На самом деле, было иначе. Вернее, не иначе, а вовсе не так
беспросветно: и чаевые щедрые случались, правда, не у меня, и часы,
когда, будто дух, заключенный человеческим телом, будто морская свинка
подавленный духотой, маешься от безделья и забиваешься в угол, и
забываешься с ненавистной пиццей, и, смежив веки, пытаешься сквозь
прилив внезапной усталости сосредоточиться на удушливых германских
выражениях, поскольку баночка колы уже не в силах привнести того
священного трепета, какой бывал в детстве, привкус, что ли, не тот
(опять вру: пепси существовала в Одессе исключительно в бутылках узкой,
недостижимой роскоши, и однажды возле вокзала – добро пожаловать в
город-герой – будущий родственник приобрел и разрешил открыть!
насладиться шипением! выпить до последней капли! чем подкупил меня раз и
навсегда). Шефа звали Антонио (mamma, mamma, ist das wahr, что всех
макаронников антониями зовут?..), жадный, вязкий, мерзкий куль с гнилью,
гнилостный куль, кулостный гниль, Марио Пьюзо по нему плачет, по его
черной маечке и золотой цепочке, по его очередному детищу – сжавшейся от
испарений, местами липкой, скользкой шелухой, местами вполне приемлемой
забегаловке, Pizza-Service, названия не припомнить, не то «Колизео», не
то «Коллосеум», так как, когда, на ходу изобретая горячечную отмазку,
опаздываешь, и в голову не приходит глянуть на синюшную вывеску.
Работать, работать, до изнеможения, до пота.

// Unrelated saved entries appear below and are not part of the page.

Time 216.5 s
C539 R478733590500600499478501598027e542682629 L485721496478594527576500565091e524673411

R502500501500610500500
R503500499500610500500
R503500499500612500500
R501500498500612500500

Моменты, которые хотелось бы пережить снова, настолько незначительны,
что было бы глупо разворачивать ради них вселенскую историю вспять:
взгляд, силуэт на фоне заката, оттенок оттенка; но ведь собрались же под
окнами, качая головами пустыми своими и беззвучно шевеля губами, стучат
и добродушно ухмыляются из прошлого - факты, целый ку-клукс-клан фактов,
и среди них даже ленивые мои размышления, что если где-либо существует
драматурген (средство от пишущей братии, принимать вместо еды), то он
представлялся мне разве что в виде подобного рабочего места, эдакого
экстравагантного общепита, где на корню уничтожался не только всякий
аппетит, но и любое желание творчества. Лишь бы день простоять да ночь
продержаться, дожить до одиннадцати ноль-ноль, доплестись до дома, а
там, после короткой борьбы с самим собой (принять - не принять ванну,
такую горячую и освобождающую, или все же завтра, с утра?), рухнуть
грязным в постель и отключиться, чтобы на следующий день с маниакальным
упорством повторить распорядок до мелочей, словно ты песня, давно уже не
хит, поставленная садистом на repeat-режим, - о каких рассказах вообще
могла идти речь?.. Да, знаешь, факты биографии – последние утехи
эмигрантов, учился там-то, знавал такого-то, любил такую-то, зато ниже
описанное суть ясный бред, плод вялой фантазии в обеденных перерывах и в
терпеливом ожидании заказа: туда, например, на чашечку кофе часто
заходила немолодая писательница или журналистка или, что хуже, поэтесса
– как всегда? как всегда! Пила редкими, осторожными глотками, отставив
мизинчик, и в паузах курила, запрокидывала мечтательно голову, отчего
взгляд ее скрывался за восьмеркой бельма, за одурачивающим блеском
очков, а обдумав, укомплектовывала живые образы в мальвиновый блокнотик.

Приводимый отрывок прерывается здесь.